U.S. president-elect Joe Biden received his first dose of the Pfizer-BioNTech COVID-19 vaccine live on television Monday at a hospital in Newark, Del., in an effort to boost confidence in its safety ahead of its wide distribution in the new year.
Biden has said he would make the fight against COVID-19, which has killed more than 315,000 Americans and infected more than 17.5 million, his top priority when he takes office on Jan. 20. At age 78, he is in the high-risk group for the highly contagious respiratory disease.
His black long-sleeved shirt rolled up, Biden received the injection from Tabe Masa, nurse practitioner and head of employee health services at Christiana Hospital in Newark, Del., in front of reporters.
After getting the shot of the Pfizer-BioNTech vaccine, Biden praised medical professionals as “heroes.”
“I’m doing this to demonstrate that people should be prepared when it’s available to take the vaccine. There’s nothing to worry about,” Biden said.
His wife, Jill Biden, who got the injection earlier in the day, stood by.
WATCH | Biden gets the shot and tells Americans they should do the same:
But Biden also noted that the vaccine would take time to roll out and that people should listen to medical experts and avoid travelling during the holidays.
Vice-president-elect Kamala Harris is expected to get the vaccine next week.
Republican President Donald Trump has frequently played down the severity of the pandemic and overseen a response many health experts say was disorganized, cavalier and sometimes ignored the science behind disease transmission.
Efforts to limit the economic fallout on Americans from the pandemic were boosted on Sunday when congressional leaders agreed on a $900-billion US package to provide the first new aid to citizens in months, with votes likely on Monday.
Biden names more economic officials
Biden on Monday named additional members to his National Economic Council, rounding out his economic policy-making team with people his transition office said would help lift Americans out of the economic crisis.
David Kamin, an official in former president Barack Obama’s White House, will be NEC deputy director, and Bharat Ramamurti, a former top economic adviser to Sen. Elizabeth Warren’s 2020 presidential campaign, will serve as NEC deputy director for financial reform and consumer protection, Biden’s team said in a statement.

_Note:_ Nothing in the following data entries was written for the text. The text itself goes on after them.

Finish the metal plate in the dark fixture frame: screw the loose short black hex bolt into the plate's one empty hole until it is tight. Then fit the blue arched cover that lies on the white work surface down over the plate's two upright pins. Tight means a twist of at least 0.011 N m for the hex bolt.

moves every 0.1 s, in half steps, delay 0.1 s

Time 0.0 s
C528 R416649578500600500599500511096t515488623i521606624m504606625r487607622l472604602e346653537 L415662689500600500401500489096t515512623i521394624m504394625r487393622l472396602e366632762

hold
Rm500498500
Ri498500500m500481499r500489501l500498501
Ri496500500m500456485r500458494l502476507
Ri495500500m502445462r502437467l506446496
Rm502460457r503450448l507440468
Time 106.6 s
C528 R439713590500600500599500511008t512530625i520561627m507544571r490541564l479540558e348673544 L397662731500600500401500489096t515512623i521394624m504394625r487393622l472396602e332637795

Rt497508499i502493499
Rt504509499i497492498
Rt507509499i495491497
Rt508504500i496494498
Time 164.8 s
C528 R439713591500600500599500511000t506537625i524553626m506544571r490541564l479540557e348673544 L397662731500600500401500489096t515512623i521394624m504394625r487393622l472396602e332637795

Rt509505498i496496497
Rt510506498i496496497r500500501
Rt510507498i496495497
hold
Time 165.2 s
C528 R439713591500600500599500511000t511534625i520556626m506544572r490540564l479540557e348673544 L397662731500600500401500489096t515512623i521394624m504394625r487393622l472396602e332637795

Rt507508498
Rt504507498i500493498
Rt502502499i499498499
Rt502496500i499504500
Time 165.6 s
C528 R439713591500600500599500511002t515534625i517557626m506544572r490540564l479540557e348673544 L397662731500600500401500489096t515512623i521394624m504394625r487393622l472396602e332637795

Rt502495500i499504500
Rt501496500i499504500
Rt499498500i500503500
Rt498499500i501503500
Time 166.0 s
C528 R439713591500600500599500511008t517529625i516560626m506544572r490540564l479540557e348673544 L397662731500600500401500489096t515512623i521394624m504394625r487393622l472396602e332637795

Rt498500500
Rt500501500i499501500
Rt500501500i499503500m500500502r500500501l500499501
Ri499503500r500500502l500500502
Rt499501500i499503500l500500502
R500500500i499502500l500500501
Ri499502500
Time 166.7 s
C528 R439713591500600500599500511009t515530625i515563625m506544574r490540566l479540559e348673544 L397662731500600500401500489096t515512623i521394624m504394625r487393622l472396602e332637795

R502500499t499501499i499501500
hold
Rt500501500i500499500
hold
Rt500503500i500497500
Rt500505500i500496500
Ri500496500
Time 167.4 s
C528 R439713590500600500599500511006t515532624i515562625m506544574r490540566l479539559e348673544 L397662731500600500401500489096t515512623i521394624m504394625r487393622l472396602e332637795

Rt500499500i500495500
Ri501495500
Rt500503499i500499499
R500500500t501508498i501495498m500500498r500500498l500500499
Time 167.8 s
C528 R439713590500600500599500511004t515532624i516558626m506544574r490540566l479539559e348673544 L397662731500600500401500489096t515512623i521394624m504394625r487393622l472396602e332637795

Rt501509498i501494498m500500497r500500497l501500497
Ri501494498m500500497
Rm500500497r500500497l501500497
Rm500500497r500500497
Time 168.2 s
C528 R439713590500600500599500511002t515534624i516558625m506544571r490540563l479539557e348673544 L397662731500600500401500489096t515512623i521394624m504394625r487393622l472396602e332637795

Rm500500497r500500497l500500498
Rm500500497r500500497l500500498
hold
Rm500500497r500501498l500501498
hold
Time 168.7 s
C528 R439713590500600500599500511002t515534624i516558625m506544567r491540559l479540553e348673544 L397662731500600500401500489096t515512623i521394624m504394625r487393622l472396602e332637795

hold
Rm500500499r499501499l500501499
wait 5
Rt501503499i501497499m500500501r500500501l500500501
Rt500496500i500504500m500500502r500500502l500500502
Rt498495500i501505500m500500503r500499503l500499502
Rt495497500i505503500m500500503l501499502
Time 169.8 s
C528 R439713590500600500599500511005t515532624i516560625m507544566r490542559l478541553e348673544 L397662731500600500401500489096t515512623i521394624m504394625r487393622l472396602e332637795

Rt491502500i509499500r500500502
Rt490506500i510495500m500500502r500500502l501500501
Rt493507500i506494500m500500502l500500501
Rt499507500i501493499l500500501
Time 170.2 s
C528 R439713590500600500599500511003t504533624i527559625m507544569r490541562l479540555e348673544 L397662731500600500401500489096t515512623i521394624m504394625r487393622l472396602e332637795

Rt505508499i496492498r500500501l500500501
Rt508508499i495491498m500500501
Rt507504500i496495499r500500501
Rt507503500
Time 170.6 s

Joelle Gamble will be special assistant to the president for economic policy.
“This is no time to build back the way things were before, this is the moment to build a new American economy that works for all,” Biden said in the statement.
Biden had already named Brian Deese, who helped lead Obama’s efforts to bail out the automotive industry after the 2008 financial crisis and negotiate the Paris climate agreement, to lead the council, which co-ordinates the country’s economic policy-making.
Much of the fate of Biden’s White House agenda will hinge on the outcome of a pair of Senate runoff elections in Georgia on Jan. 5 that will determine which party controls the upper chamber of the U.S. Congress.
Harris travelled on Monday to Columbus, Ga., to campaign on behalf of Jon Ossoff and Raphael Warnock, the Democratic candidates locked in tight races with incumbent Republicans.
Trump was briefly hospitalized in October with COVID-19, and many of his advisers and White House staff have also contracted the illness.
The outgoing president, making unsubstantiated claims of widespread electoral fraud, has focused on trying to overturn his election loss in recent weeks, even as daily COVID-19 deaths soared. His campaign’s latest long-shot effort was another petition to the U.S. Supreme Court on Sunday that legal experts predict will fail.